2026-03-17 Papers

1/2

Paper 1

OpenSeeker: Democratizing Frontier Search Agents by Fully Open-Sourcing Training Data

Published: 2026-03-16

Link: http://arxiv.org/pdf/2603.15594

1. 📘 Topic and Domain: The paper presents OpenSeeker, a fully open-source search agent for web-based information retrieval in the domain of Large Language Model agents.

2. 💡 Previous Research and New Ideas: Building on ReAct paradigm and existing search agents dominated by corporations, the paper proposes fact-grounded scalable controllable QA synthesis and denoised trajectory synthesis to democratize high-quality training data.

3. ❓ Problem: The paper addresses the lack of transparent, high-quality training data for search agents, which has been monopolized by industrial giants and hindered open-source community progress.

4. 🛠️ Methods: The authors use graph expansion and entity obfuscation to generate complex multi-hop QA pairs, and employ retrospective summarization during trajectory synthesis to denoise web content while training on raw data.

5. 📊 Results and Evaluation: OpenSeeker achieves state-of-the-art performance among open-source agents across four benchmarks (BrowseComp: 29.5%, BrowseComp-ZH: 48.4%, xbench: 74.0%, WideSearch: 59.4%) using only 11.7k samples and simple SFT, even surpassing some industrial models trained with extensive resources.

OpenSeeker: Democratizing Frontier Search Agents by Fully Open-Sourcing Training Data

1/2

Paper 2

Grounding World Simulation Models in a Real-World Metropolis

Published: 2026-03-16

Link: http://arxiv.org/pdf/2603.15583

1. 📘 Topic and Domain: The paper presents a real-world grounded video world simulation model that generates city-scale videos anchored in actual urban environments, specifically Seoul.

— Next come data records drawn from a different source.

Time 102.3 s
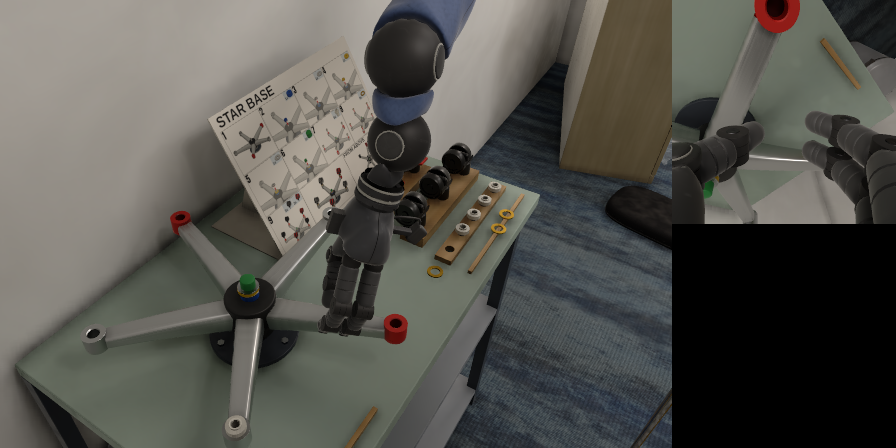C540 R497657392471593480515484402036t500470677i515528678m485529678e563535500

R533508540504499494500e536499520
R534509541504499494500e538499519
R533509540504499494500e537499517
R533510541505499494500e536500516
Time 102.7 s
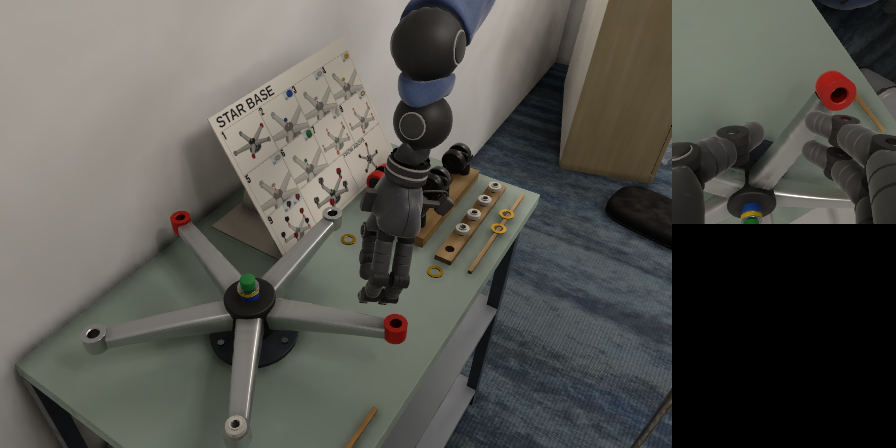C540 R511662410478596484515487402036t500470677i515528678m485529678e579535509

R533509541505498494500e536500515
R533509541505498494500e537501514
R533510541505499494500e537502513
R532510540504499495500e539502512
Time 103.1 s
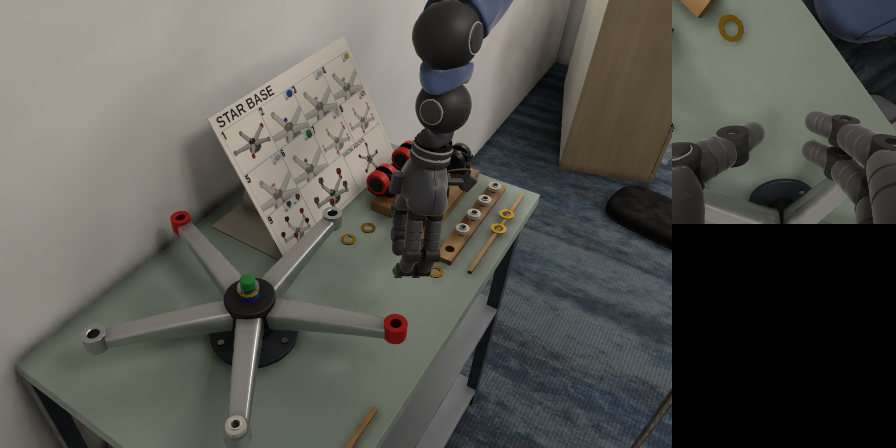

2. 💡 Previous Research and New Ideas: Building on pretrained video world models and diffusion transformers, the paper introduces retrieval-augmented generation using street-view images to ground video generation in real locations rather than imagined environments.

3. ❓ Problem: The paper addresses the limitation that existing world models operate in entirely imagined environments, proposing to generate temporally consistent, spatially faithful videos grounded in actual physical locations.

4. 🛠️ Methods: The authors use cross-temporal pairing to handle temporal misalignment, synthetic urban datasets for trajectory diversity, view interpolation for sparse data, and a Virtual Lookahead Sink mechanism for long-horizon stability.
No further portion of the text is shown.